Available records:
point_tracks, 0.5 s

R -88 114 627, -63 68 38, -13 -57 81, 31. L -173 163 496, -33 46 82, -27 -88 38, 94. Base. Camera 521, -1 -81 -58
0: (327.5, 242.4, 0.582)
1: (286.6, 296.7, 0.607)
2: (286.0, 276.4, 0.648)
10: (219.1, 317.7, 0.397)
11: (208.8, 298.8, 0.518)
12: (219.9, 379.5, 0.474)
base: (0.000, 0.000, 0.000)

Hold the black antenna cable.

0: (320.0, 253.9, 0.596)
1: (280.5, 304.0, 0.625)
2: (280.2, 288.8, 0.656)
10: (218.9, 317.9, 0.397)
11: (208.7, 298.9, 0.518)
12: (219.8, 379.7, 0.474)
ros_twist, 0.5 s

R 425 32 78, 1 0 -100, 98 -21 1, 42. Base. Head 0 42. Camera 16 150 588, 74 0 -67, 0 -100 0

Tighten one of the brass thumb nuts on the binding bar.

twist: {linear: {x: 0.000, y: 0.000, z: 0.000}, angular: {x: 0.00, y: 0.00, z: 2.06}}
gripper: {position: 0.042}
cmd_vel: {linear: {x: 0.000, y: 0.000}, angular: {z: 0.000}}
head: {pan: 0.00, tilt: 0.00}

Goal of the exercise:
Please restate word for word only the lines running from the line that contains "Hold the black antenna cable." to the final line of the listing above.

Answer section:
Hold the black antenna cable.

0: (320.0, 253.9, 0.596)
1: (280.5, 304.0, 0.625)
2: (280.2, 288.8, 0.656)
10: (218.9, 317.9, 0.397)
11: (208.7, 298.9, 0.518)
12: (219.8, 379.7, 0.474)
ros_twist, 0.5 s

R 425 32 78, 1 0 -100, 98 -21 1, 42. Base. Head 0 42. Camera 16 150 588, 74 0 -67, 0 -100 0

Tighten one of the brass thumb nuts on the binding bar.

twist: {linear: {x: 0.000, y: 0.000, z: 0.000}, angular: {x: 0.00, y: 0.00, z: 2.06}}
gripper: {position: 0.042}
cmd_vel: {linear: {x: 0.000, y: 0.000}, angular: {z: 0.000}}
head: {pan: 0.00, tilt: 0.00}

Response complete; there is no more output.